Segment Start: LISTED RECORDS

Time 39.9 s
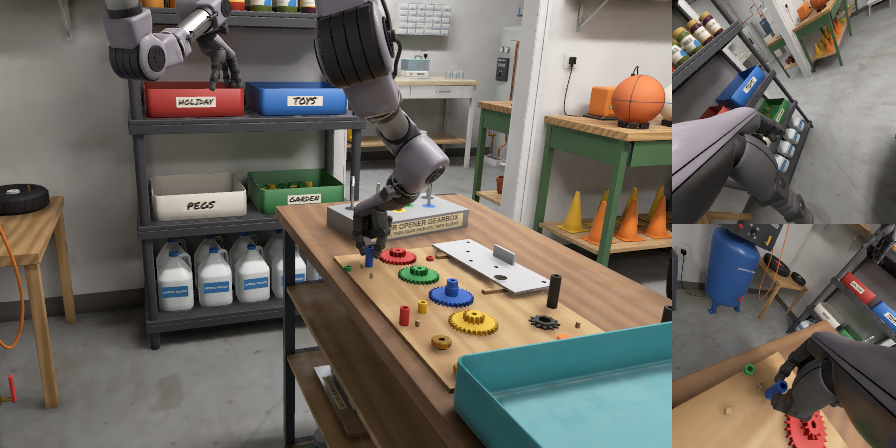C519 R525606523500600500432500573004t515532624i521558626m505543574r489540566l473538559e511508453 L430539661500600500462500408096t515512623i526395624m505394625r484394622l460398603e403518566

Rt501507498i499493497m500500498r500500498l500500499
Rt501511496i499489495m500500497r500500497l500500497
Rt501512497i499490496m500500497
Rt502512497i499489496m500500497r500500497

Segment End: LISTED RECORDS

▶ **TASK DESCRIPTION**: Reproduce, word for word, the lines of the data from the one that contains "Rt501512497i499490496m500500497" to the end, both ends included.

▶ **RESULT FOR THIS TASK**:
Rt501512497i499490496m500500497
Rt502512497i499489496m500500497r500500497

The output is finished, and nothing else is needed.